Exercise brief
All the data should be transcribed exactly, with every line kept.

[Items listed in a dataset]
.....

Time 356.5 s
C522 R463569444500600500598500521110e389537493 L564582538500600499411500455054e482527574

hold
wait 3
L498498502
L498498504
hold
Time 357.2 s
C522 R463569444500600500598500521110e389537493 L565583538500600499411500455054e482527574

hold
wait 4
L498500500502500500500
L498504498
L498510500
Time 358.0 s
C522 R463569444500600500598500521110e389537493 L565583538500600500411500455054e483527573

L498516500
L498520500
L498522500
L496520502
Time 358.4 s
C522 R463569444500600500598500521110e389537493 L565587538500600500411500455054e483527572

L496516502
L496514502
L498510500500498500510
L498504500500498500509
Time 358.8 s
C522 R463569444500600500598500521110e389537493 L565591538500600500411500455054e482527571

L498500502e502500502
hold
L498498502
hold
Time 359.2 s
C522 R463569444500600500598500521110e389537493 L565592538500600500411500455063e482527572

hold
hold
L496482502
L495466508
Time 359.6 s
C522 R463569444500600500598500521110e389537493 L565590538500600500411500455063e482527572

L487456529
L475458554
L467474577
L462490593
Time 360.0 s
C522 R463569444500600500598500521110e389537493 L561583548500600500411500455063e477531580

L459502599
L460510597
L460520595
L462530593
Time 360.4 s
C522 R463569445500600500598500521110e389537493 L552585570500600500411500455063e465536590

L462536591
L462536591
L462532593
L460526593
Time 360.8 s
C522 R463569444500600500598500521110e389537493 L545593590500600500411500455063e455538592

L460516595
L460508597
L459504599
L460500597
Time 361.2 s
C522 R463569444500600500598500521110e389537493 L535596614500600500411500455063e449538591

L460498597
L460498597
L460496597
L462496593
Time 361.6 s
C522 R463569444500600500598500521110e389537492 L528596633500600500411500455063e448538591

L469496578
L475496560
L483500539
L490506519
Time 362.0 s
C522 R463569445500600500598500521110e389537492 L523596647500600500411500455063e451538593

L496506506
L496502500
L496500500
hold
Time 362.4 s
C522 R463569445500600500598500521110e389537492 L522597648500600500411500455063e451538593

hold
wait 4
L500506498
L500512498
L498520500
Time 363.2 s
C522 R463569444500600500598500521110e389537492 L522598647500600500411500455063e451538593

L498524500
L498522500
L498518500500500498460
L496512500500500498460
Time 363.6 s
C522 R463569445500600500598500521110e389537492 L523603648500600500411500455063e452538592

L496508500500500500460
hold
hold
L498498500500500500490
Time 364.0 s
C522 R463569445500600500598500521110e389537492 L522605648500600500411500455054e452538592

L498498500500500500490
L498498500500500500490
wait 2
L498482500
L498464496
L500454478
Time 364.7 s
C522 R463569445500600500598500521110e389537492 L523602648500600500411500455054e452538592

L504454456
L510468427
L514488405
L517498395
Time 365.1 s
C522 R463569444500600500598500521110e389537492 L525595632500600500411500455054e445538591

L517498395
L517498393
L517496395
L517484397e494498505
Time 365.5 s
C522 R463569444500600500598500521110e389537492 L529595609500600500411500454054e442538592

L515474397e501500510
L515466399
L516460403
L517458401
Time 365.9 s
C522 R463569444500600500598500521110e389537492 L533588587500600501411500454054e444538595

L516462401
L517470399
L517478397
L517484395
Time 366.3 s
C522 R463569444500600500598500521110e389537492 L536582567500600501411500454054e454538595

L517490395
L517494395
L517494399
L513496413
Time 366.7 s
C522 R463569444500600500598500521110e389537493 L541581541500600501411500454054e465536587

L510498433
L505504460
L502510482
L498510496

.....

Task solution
Time 356.5 s
C522 R463569444500600500598500521110e389537493 L564582538500600499411500455054e482527574

hold
wait 3
L498498502
L498498504
hold
Time 357.2 s
C522 R463569444500600500598500521110e389537493 L565583538500600499411500455054e482527574

hold
wait 4
L498500500502500500500
L498504498
L498510500
Time 358.0 s
C522 R463569444500600500598500521110e389537493 L565583538500600500411500455054e483527573

L498516500
L498520500
L498522500
L496520502
Time 358.4 s
C522 R463569444500600500598500521110e389537493 L565587538500600500411500455054e483527572

L496516502
L496514502
L498510500500498500510
L498504500500498500509
Time 358.8 s
C522 R463569444500600500598500521110e389537493 L565591538500600500411500455054e482527571

L498500502e502500502
hold
L498498502
hold
Time 359.2 s
C522 R463569444500600500598500521110e389537493 L565592538500600500411500455063e482527572

hold
hold
L496482502
L495466508
Time 359.6 s
C522 R463569444500600500598500521110e389537493 L565590538500600500411500455063e482527572

L487456529
L475458554
L467474577
L462490593
Time 360.0 s
C522 R463569444500600500598500521110e389537493 L561583548500600500411500455063e477531580

L459502599
L460510597
L460520595
L462530593
Time 360.4 s
C522 R463569445500600500598500521110e389537493 L552585570500600500411500455063e465536590

L462536591
L462536591
L462532593
L460526593
Time 360.8 s
C522 R463569444500600500598500521110e389537493 L545593590500600500411500455063e455538592

L460516595
L460508597
L459504599
L460500597
Time 361.2 s
C522 R463569444500600500598500521110e389537493 L535596614500600500411500455063e449538591

L460498597
L460498597
L460496597
L462496593
Time 361.6 s
C522 R463569444500600500598500521110e389537492 L528596633500600500411500455063e448538591

L469496578
L475496560
L483500539
L490506519
Time 362.0 s
C522 R463569445500600500598500521110e389537492 L523596647500600500411500455063e451538593

L496506506
L496502500
L496500500
hold
Time 362.4 s
C522 R463569445500600500598500521110e389537492 L522597648500600500411500455063e451538593

hold
wait 4
L500506498
L500512498
L498520500
Time 363.2 s
C522 R463569444500600500598500521110e389537492 L522598647500600500411500455063e451538593

L498524500
L498522500
L498518500500500498460
L496512500500500498460
Time 363.6 s
C522 R463569445500600500598500521110e389537492 L523603648500600500411500455063e452538592

L496508500500500500460
hold
hold
L498498500500500500490
Time 364.0 s
C522 R463569445500600500598500521110e389537492 L522605648500600500411500455054e452538592

L498498500500500500490
L498498500500500500490
wait 2
L498482500
L498464496
L500454478
Time 364.7 s
C522 R463569445500600500598500521110e389537492 L523602648500600500411500455054e452538592

L504454456
L510468427
L514488405
L517498395
Time 365.1 s
C522 R463569444500600500598500521110e389537492 L525595632500600500411500455054e445538591

L517498395
L517498393
L517496395
L517484397e494498505
Time 365.5 s
C522 R463569444500600500598500521110e389537492 L529595609500600500411500454054e442538592

L515474397e501500510
L515466399
L516460403
L517458401
Time 365.9 s
C522 R463569444500600500598500521110e389537492 L533588587500600501411500454054e444538595

L516462401
L517470399
L517478397
L517484395
Time 366.3 s
C522 R463569444500600500598500521110e389537492 L536582567500600501411500454054e454538595

L517490395
L517494395
L517494399
L513496413
Time 366.7 s
C522 R463569444500600500598500521110e389537493 L541581541500600501411500454054e465536587

L510498433
L505504460
L502510482
L498510496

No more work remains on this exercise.